Turning Loss Into A Win

kelsey johnson

Kelsey Johnson has severe hearing loss. But don’t call her disabled. Don’t call her impaired.

“Don’t feel bad for me,” Kelsey said. “I’m a normal person with bad hearing.”

Like other high school students, she attends school and plays basketball. Maybe “normal person” is an understatement, however, because these seemingly simple activities actually prove Kelsey’s ability to navigate some tough challenges. She spent her elementary years in Kansas at a school for the deaf, becoming fluent in sign language. Crossing over into traditional school at a late age was a choice to leave her comfort zone and enter the world of hearing. The reason? Basketball.

In 5th grade, she joined a community-center sports program and tried basketball. She wasn’t great at it. Because she couldn’t hear well, she wasn’t clear on the rules of the game or what the coach was saying–but something about basketball was calling to her, loud and clear.

“She wanted to get serious about basketball, but she didn’t have the language skills to transfer straight into a traditional school,” said her mother, Nalani Anderson. “When I moved to the Oklahoma City area, Kelsey went to live with her grandma in the Tulsa school district, because they have a good deaf-education program. Kelsey had the opportunity to be around both deaf and hearing kids, so her speech and communication improved greatly.”

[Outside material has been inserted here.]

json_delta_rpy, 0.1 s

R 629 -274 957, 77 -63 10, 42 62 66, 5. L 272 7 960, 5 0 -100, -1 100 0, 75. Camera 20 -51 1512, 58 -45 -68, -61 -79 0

The summer before her 10th grade year, Kelsey’s mom convinced her that she had the athleticism and physicality to be a good basketball player. To get the training she needed, she had to face the fear of going to an all-hearing school. So, Kelsey enrolled at Santa Fe High School in Edmond. The school provides her a sign-language interpreter. Kelsey also reads lips, but lunchtime conversation is a struggle and the noise on the basketball court is a blur in her hearing aids. Fortunately, Coach Paul Bass, was already using hand signals for plays. When Kelsey enrolled, he simply increased hand signal usage with Kelsey and her teammates.

“At first, my teammates were nervous about me, because they’d never played with a hard-of-hearing person before,” Kelsey said. “The longer we played, they realized they could treat me like anyone else.”

“I remember when she messed up during a game, the crowd in the bleachers went silent, because they were scared of hurting her feelings,” Nalani said. “That’s not what she wanted.”

“I don’t care if they yell at me,” Kelsey said. “I can take it. If I mess up, don’t hide it from me. I want to improve.”

For two years, Kelsey worked hard to close her basketball learning gap. “A large gap,” added Nalini. “She started very late. We hired a trainer to get her up to speed on the rules and ball basics, but she could barely run and dribble when she started 10th grade.”

“I was a late bloomer,” Kelsey admitted.

Now, as a senior forward for the Santa Fe Lady Wolves, Kelsey recently earned a place on the starting line-up, and she is catching the attention of some college scouts. “That’s such a big leap for where she’s come from,” said Kelsey’s mom, proudly. “She broke into the hearing community, and she’s inspiring other deaf people that you can be hard-of-hearing and still get the education you need to be successful. She’s not disabled. She’s a blessing.”

“I’m blessed by my hearing loss,” Kelsey said. “Don’t feel sorry for me.”